Galley-width. Galley and margins are very powerful in fine tuning the line-count length of a document. They can dramatically affect the end of line breaks. Obviously the more characters on a line (smaller font or wider galley) will give a better non-hyphenated line presentation.
Line-height. The balance between font-size and line-height is critical for the readability of any text. Line height is put first as font-size is a child of line-height based on the fact it is line-height and line-count that sets the baseline for any page.
Font-size. Font size has a significant effect on line-count and document length. Font-size changes as small as 0.25pt can have a significant effect depending on paragraphing.
Justification. This is applied for readibility and to create a professional looking document (based on house style perceptions).
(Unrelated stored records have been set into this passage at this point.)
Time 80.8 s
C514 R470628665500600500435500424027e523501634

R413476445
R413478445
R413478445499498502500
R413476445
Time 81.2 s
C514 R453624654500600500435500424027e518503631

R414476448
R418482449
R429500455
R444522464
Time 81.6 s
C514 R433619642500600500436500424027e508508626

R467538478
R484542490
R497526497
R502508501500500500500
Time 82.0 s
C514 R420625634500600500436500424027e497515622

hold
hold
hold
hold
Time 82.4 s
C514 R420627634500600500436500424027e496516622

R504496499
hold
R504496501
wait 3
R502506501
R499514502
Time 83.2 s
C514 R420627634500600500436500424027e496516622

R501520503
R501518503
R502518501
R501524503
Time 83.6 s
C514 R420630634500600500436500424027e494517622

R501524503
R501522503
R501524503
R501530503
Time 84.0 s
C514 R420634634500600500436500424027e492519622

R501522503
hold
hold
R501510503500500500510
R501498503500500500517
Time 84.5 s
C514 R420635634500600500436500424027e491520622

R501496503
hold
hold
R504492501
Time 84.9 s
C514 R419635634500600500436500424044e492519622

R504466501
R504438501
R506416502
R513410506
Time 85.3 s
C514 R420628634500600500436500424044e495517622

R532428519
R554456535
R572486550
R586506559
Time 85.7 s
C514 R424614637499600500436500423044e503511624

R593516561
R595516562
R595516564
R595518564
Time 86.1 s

There are a number of languages that should not be justified due to the very long word lengths and no automatic hyphenation tools. Examples are South Indian languages. Consider using left alignment for these languages or there will be large and ugly spaces between words.
Hyphenation. Hypenation will general shorten the line count to paragraph turns. It has maximum effect on long paragraphs but is unlikely to pick up more than a line or two in short text. It is important that the correct lang code has been used and that the rendering system does support hyphenation for that language.
Word Spacing. Light word spacing can make a difference to the application of hyphens. It can be a double-edge sword and create spacing and hyphenation problems as well as save them.
Letter Spacing. This should be used as a last resort setting unless you have mild letter-spacing reduction as a house policy. However that is generally done as a reading quality issue rather than content shortening.